Read The Empty Throne (The Warrior Chronicles, Book 8) Online
Authors: Bernard Cornwell
‘That money was given to me.’ He took a pace forward, his blade rising, but I did not react to the threat and he stepped back again.
‘It was gold that should have been spent on men,’ I said, ‘on weapons, on palisades, and on shields.’ I stepped forward and gave him a back-handed cut that simply drove him away. I followed, sword raised, and by now he must have known that I was not hurting, that I was moving easily and quickly, though I sensed that I would tire fast. Serpent-Breath is a heavy sword. ‘You spent it on oil for your hair,’ I said, ‘and on baubles for your whores, on furs and on horses, on jewels and on silk. A man, Lord Eardwulf, dresses in leather and iron. And he fights.’ And with that I attacked him, and he parried, but he was so slow.
All my life I have practised with a sword. Almost from the time I could walk I have held a sword and learned its ways. I had been wary of Eardwulf at first, assuming that he would be faster than me and cunning in his sword-craft, but he knew little more than to cut and lunge and desperately block, and so I drove him back, pace by pace, and he watched my blade and I deliberately slowed my blows so that he could see them clearly and parry them, and I wanted him to see them because I did not want him to look behind. Nor did he, and when he reached the edge of the ditch I quickened my cuts, slapping him with the flat of Serpent-Breath’s blade so she did not wound, but just humiliated him, and I parried his feeble counter-attacks with thoughtless skill, and then I suddenly lunged and he went backwards and his feet slid on the ditch’s mud and he fell.

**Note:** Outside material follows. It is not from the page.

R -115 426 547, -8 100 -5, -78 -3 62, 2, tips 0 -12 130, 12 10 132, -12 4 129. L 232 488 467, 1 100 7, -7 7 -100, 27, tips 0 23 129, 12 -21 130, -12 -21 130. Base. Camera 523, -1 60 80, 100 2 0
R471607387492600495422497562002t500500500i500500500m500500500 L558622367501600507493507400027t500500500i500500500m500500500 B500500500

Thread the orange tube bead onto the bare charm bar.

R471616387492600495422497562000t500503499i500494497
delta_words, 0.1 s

He landed on his back in the ditch’s water. It was not deep. I laughed at him then and stepped carefully down the slippery slope to stand at his feet. The onlookers, both Saxon and Norse, came to the ditch’s edge and looked down at us, and Eardwulf looked up and saw the warriors, the grim warriors, and such was his humiliation that I thought he would weep. ‘You are a traitor and an outlaw,’ I said, and I pointed Serpent-Breath at his belly and he raised Ice-Spite as if to strike at her, but instead I brought my sword arm back and then I cut. It was a massive cut given with all my remaining strength, and Serpent-Breath met Ice-Spite and it was Ice-Spite that broke. The famous blade broke in two just as I had wanted. A Saxon blade had broken Vlfberht’s best, and whatever evil Ice-Spite might have harboured, whatever sorcery was hidden in her steel, was gone.

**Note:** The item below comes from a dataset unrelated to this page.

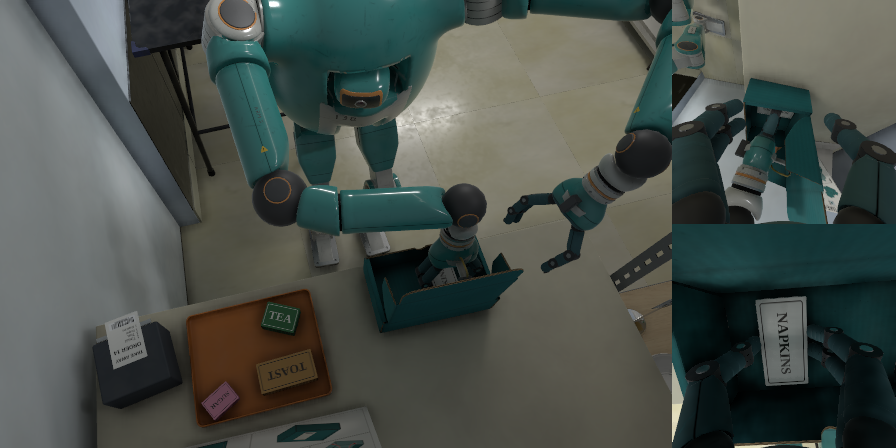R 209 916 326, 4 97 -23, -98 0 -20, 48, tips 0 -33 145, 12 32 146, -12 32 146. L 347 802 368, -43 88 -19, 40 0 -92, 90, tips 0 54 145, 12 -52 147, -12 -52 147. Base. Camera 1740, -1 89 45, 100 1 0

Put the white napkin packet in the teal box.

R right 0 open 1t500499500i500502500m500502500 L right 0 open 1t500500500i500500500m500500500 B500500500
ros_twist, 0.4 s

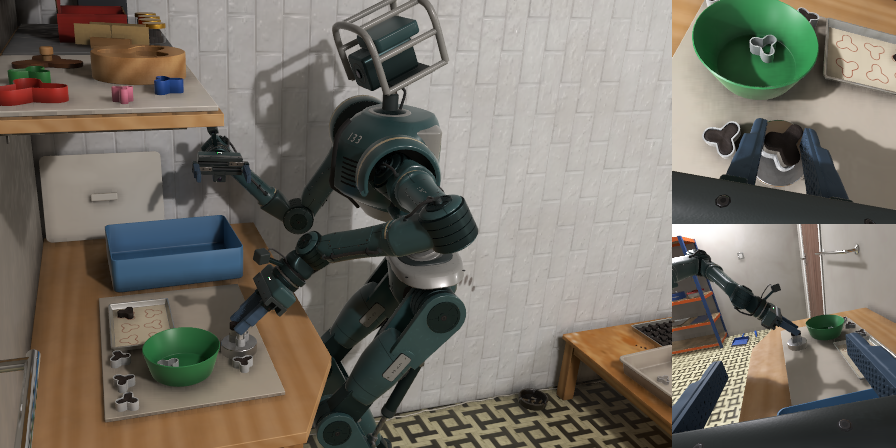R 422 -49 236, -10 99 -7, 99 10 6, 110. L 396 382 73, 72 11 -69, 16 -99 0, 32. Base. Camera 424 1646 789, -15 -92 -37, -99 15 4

Eardwulf struggled backwards, but I stopped him by thrusting Serpent-Breath at his belly. ‘You want me to cut you open?’ I asked, then raised my voice. ‘Prince Æthelstan!’ I called.
The boy scrambled down the ditch’s side and stood in the water. ‘Lord?’
‘Your verdict on this outlaw?’
‘Death, lord,’ he said in his unbroken voice.
‘Then deliver it,’ I said and gave him Serpent-Breath.
‘No!’ Eardwulf shouted.
‘Lord Uhtred!’ Æthelflaed called in a high voice.
‘My lady?’
‘He’s a boy,’ she said, frowning at Æthelstan.
‘He’s a boy who must learn to be a warrior and a king,’ I said, ‘and death is his destiny. He must learn to give it.’ I patted Æthelstan’s shoulder. ‘Make it quick, boy,’ I told him. ‘He deserves a slow death, but this is your first killing. Make it easy for yourself.’
I watched Æthelstan and saw the firmness on his young face. I watched as he moved the heavy sword to Eardwulf’s neck, and watched his small grimace as he rammed the blade down. A fierce spurt of blood landed on my mail. Æthelstan kept his eyes on Eardwulf’s face as he thrust a second time, and then he just leaned on Serpent-Breath’s hilt, keeping the blade in Eardwulf’s gullet, and the drab ditch water turned red, and Eardwulf thrashed for a time and there was a gurgling sound and more blood pulsed to swirl in the water, and still Æthelstan leaned on my sword until the thrashing stopped and the ripples subsided. I hugged the boy, then took his face between my hands to make him look at me. ‘That is justice, lord Prince,’ I said, ‘and you did well.’ I took Serpent-Breath from him. ‘Berg,’ I called, ‘you need a new sword! That one was no good.’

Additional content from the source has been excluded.